MÍDIA CENTER

Saúde debate construção da Rede de atendimento aos pacientes com AVC

Publicado em: 27/05/2015 00:00
Editoria: Diário Oficial

O deputado José de Arimateia destacou que o problema causa muitas mortes no Brasil
Foto: Neusa Menezes/Agência-Alba
Segundo dados do Ministério da Saúde, o Acidente Vascular Cerebral (AVC) é uma das principais causas de morte no Brasil e, de acordo com a Organização Mundial de Saúde (OMS), é o segundo motivo de óbito no mundo. Atento a esses números, o deputado José de Arimateia (PRB), vice-presidente da Comissão de Saúde e Saneamento da Assembleia Legislativa, colocou em pauta, através de uma audiência pública, a discussão sobre a implantação, na Bahia, de uma rede especializada de atendimento ao paciente com AVC.

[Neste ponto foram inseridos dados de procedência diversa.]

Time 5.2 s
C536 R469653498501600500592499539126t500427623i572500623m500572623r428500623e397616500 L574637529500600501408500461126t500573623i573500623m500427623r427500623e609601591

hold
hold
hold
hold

O Ministério da Saúde estima que, em 2015, o Acidente Vascular Cerebral fará mais de 100 mil vítimas fatais no país. Na Bahia, mais de 6 mil pessoas morrem acometidas pelo acidente vascular. Além do elevado índice de mortalidade, as vítimas não fatais, em grande maioria, ficam com graves sequelas, necessitando de uma assistência médica especifica para sua reabilitação. O projeto da Rede de AVC prevê justamente um melhor atendimento a esse paciente, possibilitando a ele uma estrutura de serviço adequada permitindo o acesso a todas as etapas do processo de reabilitação, que incluem o acompanhamento clínico, fisioterápico, neurológico, nutricional dentre outras especialidades cabíveis.  

A médica neurologista Sheila Martins, consultora técnica do Mistério da Saúde, que tem participado ativamente da implantação dessa Rede, revela a importância deste tipo de atendimento aos pacientes com sequelas de AVC, uma vez que o número de diagnósticos e atendimentos feitos pelo Sistema Único de Saúde reflete a necessidade do serviço ao acesso do grande público. “Mais de 80% dos casos de AVC são atendidos pela rede pública e disponibilizar esse tratamento se traduz em uma significativa redução de custo em outras áreas, pois com um centro especializado de atendimento o paciente reabilitado pode retomar suas atividades. Outro ponto importante é a redução do índice de mortalidade, já que o atendimento é mais ágil”, finaliza a neurologista.  

Para Ivan Paiva, coordenador do Serviço de Atendimento Móvel de Urgência (Samu), de Salvador, um dos principais fatores na redução de óbito em pacientes acometidos por um AVC é o diagnostico preciso. De acordo com o médico, após os primeiros sintomas o atendimento deve ocorrer em no máximo quatro horas. Ele também coloca que a existência de um centro especializado é fundamental na diminuição das mortes e nos efeitos causados pelo Acidente Vascular, pois quanto mais rápido o paciente receber atendimento menores são os impactos do AVC.

Chamando a atenção para os cuidados de prevenção do Acidente Vascular, Pedro Antônio Pereira, neurologista e coordenador da unidade de AVC do Hospital Roberto Santos, aponta que os principais fatores de risco são: hipertensão arterial, diabetes, tabagismo, colesterol alto, obesidade, vida sedentária e o alcoolismo. De acordo com o neurologista, a doença apresenta alguns sintomas característicos que as pessoas precisam ficar atentas. “Ao perceber que a boca está ficando torta, fraqueza em um dos lados do corpo e dificuldade para falar, o cidadão deve procurar a unidade de saúde mais próxima”, diz Pedro. Assim como Ivan, Pedro alerta para a rapidez no atendimento, que interfere na gravidade dos efeitos do AVC.    

O vice-presidente da comissão, deputado José de Arimateia, relatou a importância da proposição para o conhecimento público, já que se trata de uma doença que vitima um significativo número de brasileiros e baianos. “O tema foi proposto porque o AVC é apontado pelo Ministério da Saúde como uma das principais causas de morte no país, e também para provocar o debate sobre a importância da construção da Rede Acidente Vascular Cerebral no Estado. Preocupado com os dados do Ministério da Saúde e pela Organização Mundial de Saúde, sugeri ao colegiado a realização desta audiência”, explicou Arimateia, ressaltando a relevância dos pacientes terem uma assistência direcionada no Sistema Único de Saúde (SUS).